Because…v19, “if you forget the Lord your God [and His Law] and go after other gods and serve them and worship them, I solemnly warn you today that you shall surely perish.” “Obey or die!” That’s the gist of Moses’ farewell speech.
And you know how well that turned out! Over the next 700 years, wars and famines, invaders and conquerors, finally the Assyrians and the Babylonians…a torturous discipline because Israel did not remember. They did not remember the Lord their God. They did not remember His Law. Even though God brought them back again and again to the first thing, to His Law, they did not learn. It’s like they couldn’t even see how it all began at Sinai.
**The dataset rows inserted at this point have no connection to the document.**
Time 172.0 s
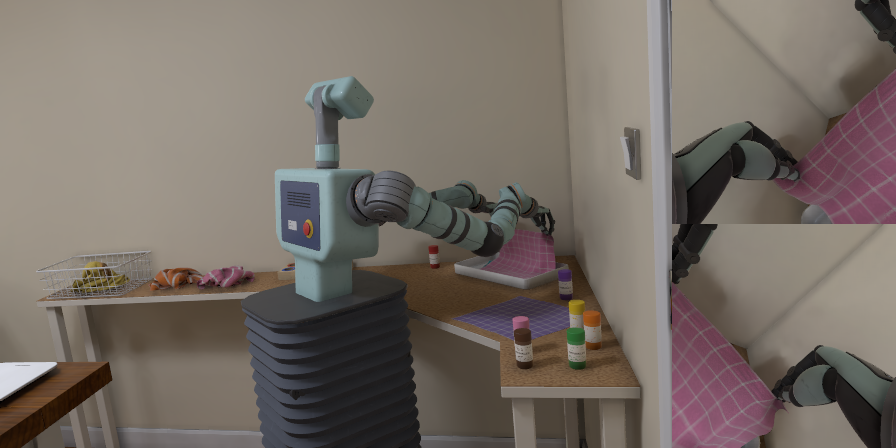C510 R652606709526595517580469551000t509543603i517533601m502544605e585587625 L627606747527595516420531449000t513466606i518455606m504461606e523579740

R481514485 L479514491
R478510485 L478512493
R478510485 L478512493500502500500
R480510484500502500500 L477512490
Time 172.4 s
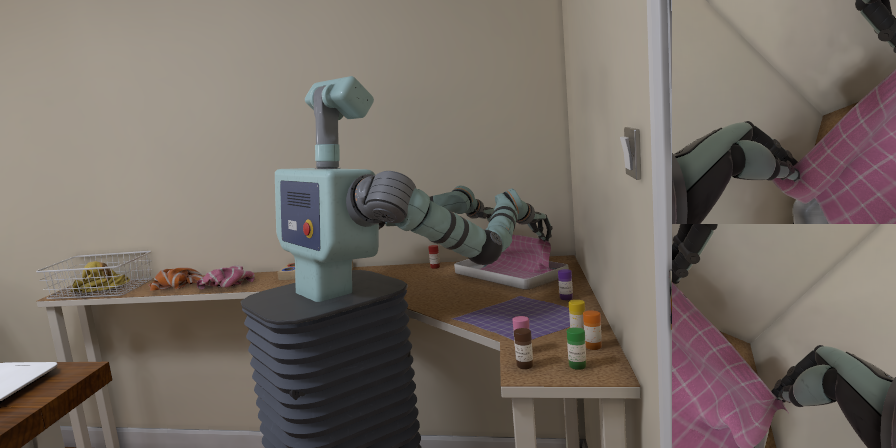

Now it is so easy, and it is so often done, that Moses’ farewell speech gets lifted wholesale and dropped onto the Christian faith. This is especially true among us Christians in these United States. The point is made so often, by preachers and pundits: “See the good land we have!” “O beautiful for spacious skies For amber waves of grain; For purple mountain majesties Above the fruited plain!”
It is a good land…a very good land. But these preacher/pundits sound exactly like Moses. “If you want to keep this good land, then remember the Lord your God. Keep His Law. Or you will lose everything!” Problem is, they miss the point entirely!
For us as Christians the first thing is not the Law of God. For us, the first thing is Jesus. And as good as this land is, it is not the new Israel. This is not the Kingdom of God. And that makes for a very different story than the Moses story!
To be sure, the Lord God still disciplines us Christians like Israel, like a father disciplines a son, for we are God’s sons and daughters by baptism into Christ. So He still causes us to hunger, literally and spiritually, feeding us in ways we would never guess. He still sifts out our hearts to see what is in them. But this is NOT…this is NOT to bring us back again and again to His Law. “Obey or die!” We are not shaped by the Law. We are in Christ!
We Christians are a people shaped in the crucified and risen Christ. We are baptized into Christ’s death, and raised with Him to a new life. We are bodied and blooded together with Him in the Holy Supper. In Him we bear the image of the Man of heaven. But it’s not a Law thing–obey or die. It’s a Jesus thing–die each day in Christ by contrition and repentance that in Him, in His grace, in His forgiveness, we may rise to live each day anew.
To listen to some Christians speak about the life of faith, they babble about progress and growth, becoming more saintly and on and on. Trouble is, that sort of talk begins to sound like a great balloon, rising by virtue of it’s own hot air!
Isn’t it rather obvious that the older you grow, the harder this whole thing gets? It takes a lot of grace to battle with age and death. You get more crotchety, self-protective. It gets harder not to become cynical or angry about being cheated by life.
That’s why we read Moses, not to act like Israel–obey or die–a life shaped by the Law of God. No! We read Moses to remember again the better things God has given us in Christ. As the Hebrews writer says, “Since we are surrounded by so great a cloud of witnesses [as here in Deuteronomy], …let us run with endurance the race that is set before us…looking to Jesus…” Not to the Law. To Jesus. He is the Founder and Perfecter of our faith.
And every day, exploring our sinner/saint life, every day of our motion through life, every day…we come back to the beginning, to square one, to Jesus Christ. Lest we forget. For in Him and Him alone, God is leading us to a far better Promised Land.